Mich regt es zwar auf das ich mit der neuen Art zu schreiben den Text nicht bearbeiten kann, sprich die Schrift, Schriftgröße und neuerdings auch keinen Absatz mehr rein kriege, aber ich hoffe das ich irgendwann mal an einen richtigen Rechner darf, um das wieder richtig zu machen
Nun bin ich erstmal froh, das ich überhaupt schreiben kann
Heute war zwar ein ganz normaler Tag, aber gerade diese "normalen" Tage sind die Besonderen. Heute morgen kroßte ich schon in den Schränken rum und sortierte alte Kleidung aus. Dann musste ich noch etwas für die Kinderpsychologin ausfüllen.
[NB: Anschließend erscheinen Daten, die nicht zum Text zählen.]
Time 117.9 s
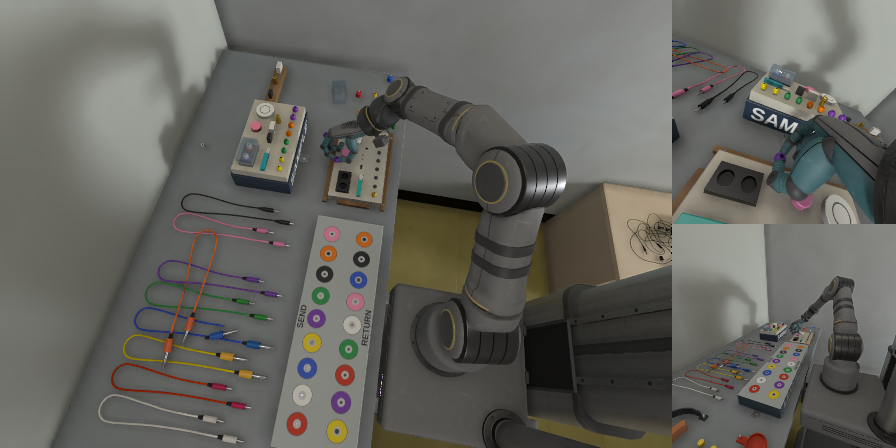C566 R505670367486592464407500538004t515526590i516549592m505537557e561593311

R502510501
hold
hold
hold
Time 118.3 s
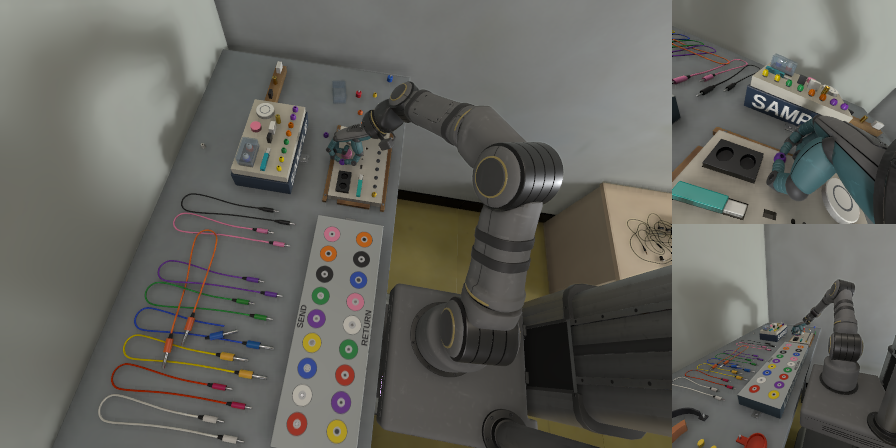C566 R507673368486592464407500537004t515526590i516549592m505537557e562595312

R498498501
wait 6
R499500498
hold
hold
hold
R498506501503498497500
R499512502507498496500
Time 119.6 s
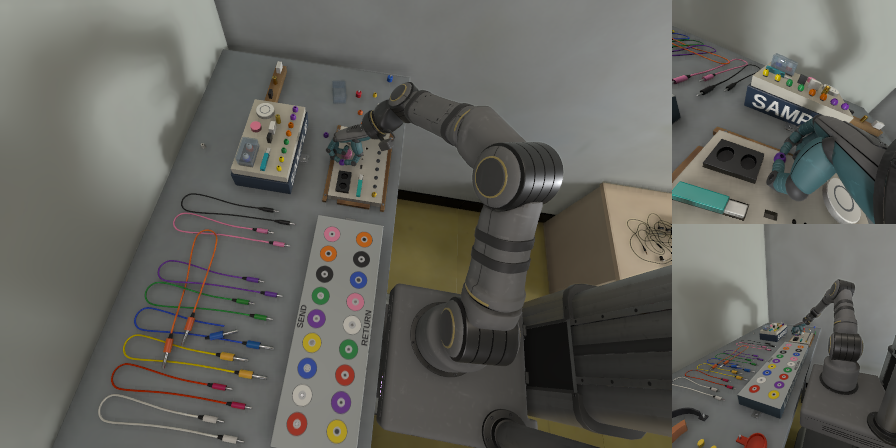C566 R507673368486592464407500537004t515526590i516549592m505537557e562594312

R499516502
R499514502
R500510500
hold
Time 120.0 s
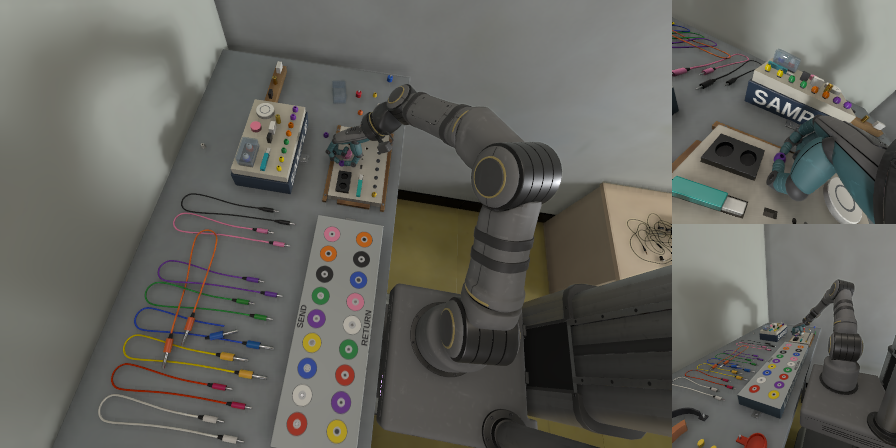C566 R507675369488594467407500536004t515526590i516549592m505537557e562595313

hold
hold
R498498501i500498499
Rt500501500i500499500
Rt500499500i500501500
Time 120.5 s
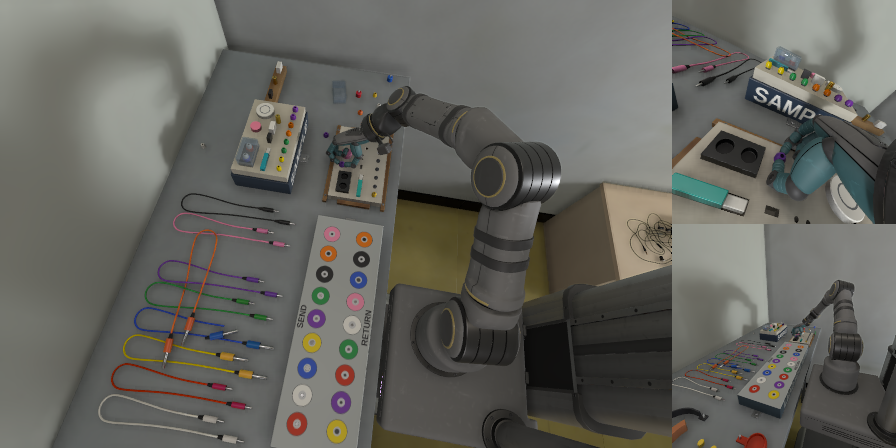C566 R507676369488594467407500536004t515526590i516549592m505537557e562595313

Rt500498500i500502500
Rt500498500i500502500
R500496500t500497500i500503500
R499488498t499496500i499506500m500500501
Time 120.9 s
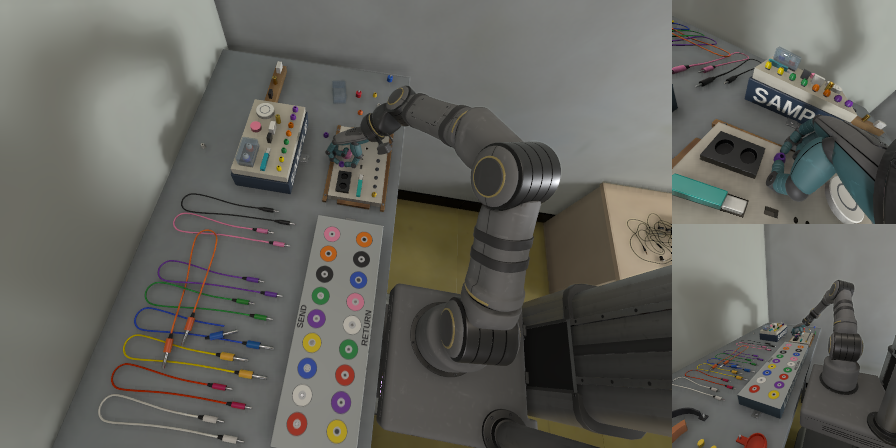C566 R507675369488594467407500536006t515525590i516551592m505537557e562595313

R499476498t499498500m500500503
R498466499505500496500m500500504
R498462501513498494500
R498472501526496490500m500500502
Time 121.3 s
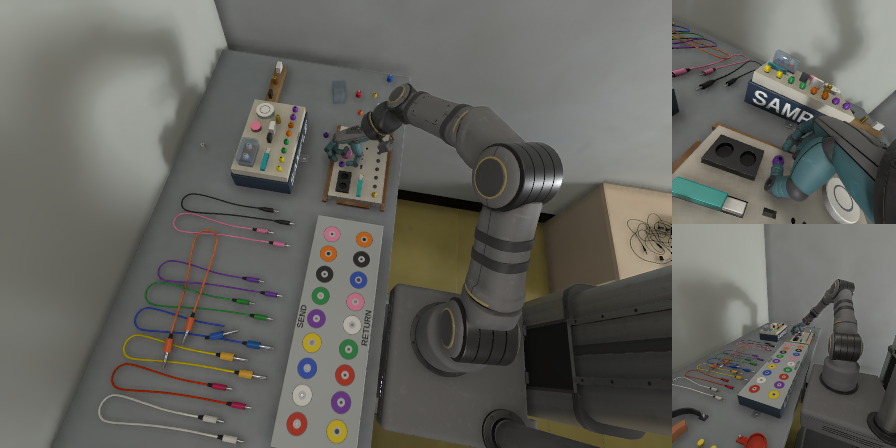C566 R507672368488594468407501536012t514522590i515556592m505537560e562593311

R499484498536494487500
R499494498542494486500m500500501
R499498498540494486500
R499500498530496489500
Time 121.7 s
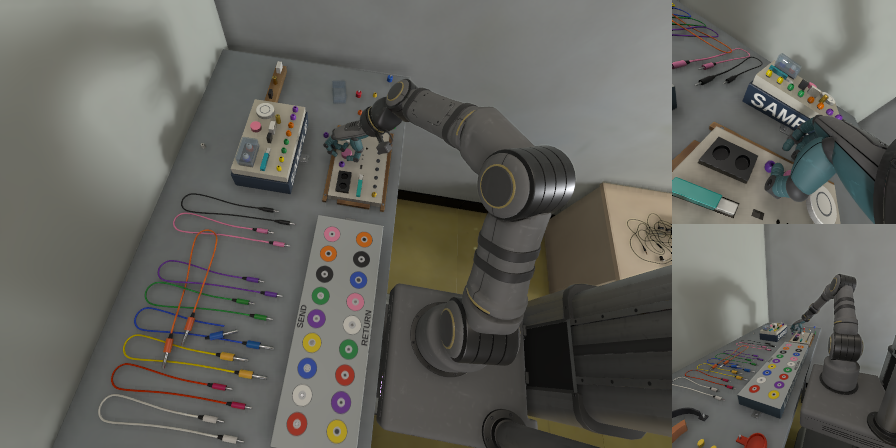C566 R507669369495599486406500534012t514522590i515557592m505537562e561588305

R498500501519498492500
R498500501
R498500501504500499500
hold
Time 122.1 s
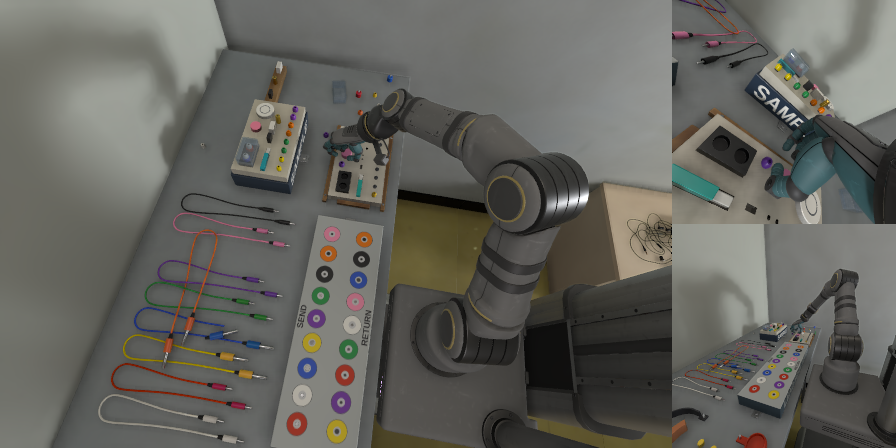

Danach malte ich mir wie immer ein Gesicht, sprich zwei Augenbraun und Wimpern... ja, richtig gelesen, ich male mir Wimpern, das geht wirklich
dann setzte ich mir meine blonde Frisur auf und fuhr meinen kleinen von der Schule abholen. Danach mussten wir gleich zur Kinderpsychologin. Diese wollte heute zur Hälfte mit mir und zur Hälfte mit Jaque sprechen. Zuerst war ich dran und es kam erstaunliches dabei heraus. Na ja, eigentlich ist es eher nicht erstaunlich, sondern eher normal, doch von einer Kinderpsychologin ausgesprochen, kommt es doch anders bei einem an, als wenn man bestimmte Gedanke versucht zu verdrängen. Vielleicht denken nun manche die das lesen, "warum schreibt sie das nun hier rein?" , viele denken bestimmt "zu privat", " und das so öffentlich" ... ich weiß mittlerweile wieviele , es sind Hunderte, die es lesen, das da einige dabei sind, die manches "Falsch finden" oder "zu öffentlich" oder sie erzählen entsetzt "wie konnte sie das schreiben?" , "unmöglich"... Gerne darf jeder seine Meinung dazu haben, jedoch muss ich sagen MIR IST DAS VÖLLIG EGAL!!!!! Es ist MEIN TAGEBUCH und wenn jemand nicht damit klar kommt, dann muss er oder sie es nicht lesen
Ich denke bei meinem freien Schreiben auch an die vielen, die auch schwer krank sind, und besonders sie haben ein Recht auf Ehrlichkeit und Realität. Gerade jetzt wo ich in einer Gruppe im Internet gelandet bin, ich wurde aufgegabelt, wo nur junge Frauen mit Brustkrebs mit Mietnomaden sind, und ich dort sovieles von der Wahrheit und den Sorgen, ja leider auch dem Tod mitbekomme, denke ich , möchte ich weiter ehrlich schreiben, genauso wie ich empfinde!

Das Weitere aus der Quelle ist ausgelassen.